After George said he was never made aware of the arbitration proceedings, MedPro asked the judge to vacate the award against him out of “an abundance of caution.” Represented by an attorney, George ended up reaching a confidential settlement with MedPro.
Mark Gough, an associate professor at Penn State’s School of Labor and Employment Relations who researches arbitration, said there’s often a disconnect between how the process is portrayed and how it plays out in the real world.
“In theory, arbitration is great. … However, I think the branding should match the reality,” Gough said. “Precarious workers are having to engage in an asymmetrical fight that’s seemingly exacerbated by arbitration.”
AAA said it could not discuss particular cases it oversees, citing privacy reasons. But asked how it makes sure people like George and Renny are aware that there are arbitration proceedings against them, the group said it has specific rules for employers to serve notice to workers about their cases. Any party must be given “reasonable opportunity to be heard with regard to the dispute,” the group said.
AAA stopped handling consumer debt collection cases years ago. But Dempsey said the MedPro cases amount to just another kind of debt collection and argued the group should decline to take them. She accused AAA of allowing itself to be “weaponized” in a “scheme to procure forced labor.”
“The arbitration itself is a part of that overall scheme,” she said. “Maybe inadvertently, but they’re complicit overall in that system to pressure nurses to stay in their jobs.”
AAA said it is “committed to providing a fair and effective dispute resolution forum” and takes such claims seriously.

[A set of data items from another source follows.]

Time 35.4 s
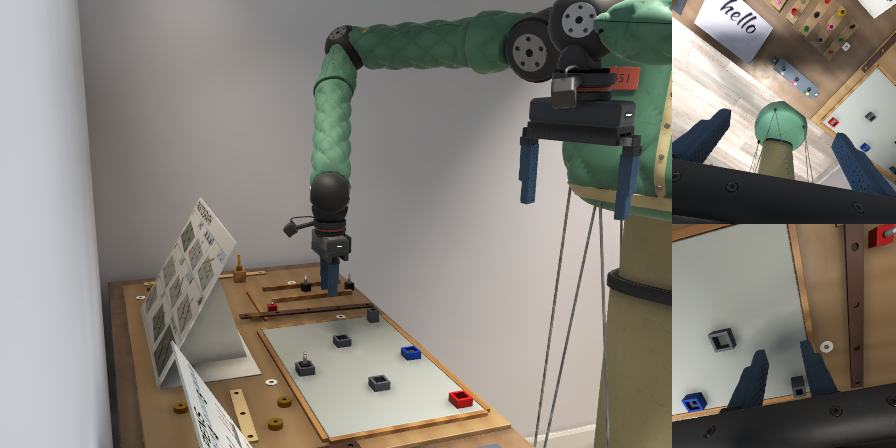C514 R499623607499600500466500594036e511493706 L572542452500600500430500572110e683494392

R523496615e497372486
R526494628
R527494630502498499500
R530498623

With limited options in federal or state court, some former MedPro nurses have filed charges against the company with the National Labor Relations Board, the federal agency that enforces collective bargaining rights. They allege that MedPro used arbitration to pressure them into accepting debt settlements with “draconian” confidentiality and non-disparagement clauses. They claim MedPro was running a “weaponized arbitration mill.”
“MedPro said it doesn’t intimidate employees, ‘nor does it coerce them into settlement agreements.’”
NLRB officials haven’t determined yet whether the MedPro nurses’ charges have merit. But the board’s prosecutor has gone after a medical spa chain for allegedly trying to make its aestheticians pay back at least $50,000 in training costs after quitting. That company agreed to pay more than $25,000 to two workers in a settlement.
MedPro said it doesn’t intimidate employees, “nor does it coerce them into settlement agreements.”
“We believe these charges lack merit and will vigorously defend our position,” the company said.
Renny said life in America is much better since she took her new job in Texas. She feels fairly compensated, and there’s no shortage of nursing positions in the area if she wants to switch. But had she known what she would face in her first few months in a new country, she might never have uprooted her family.
“I was having a very good life in India and thinking I would have a better life here,” she said. “But it was all miserable.”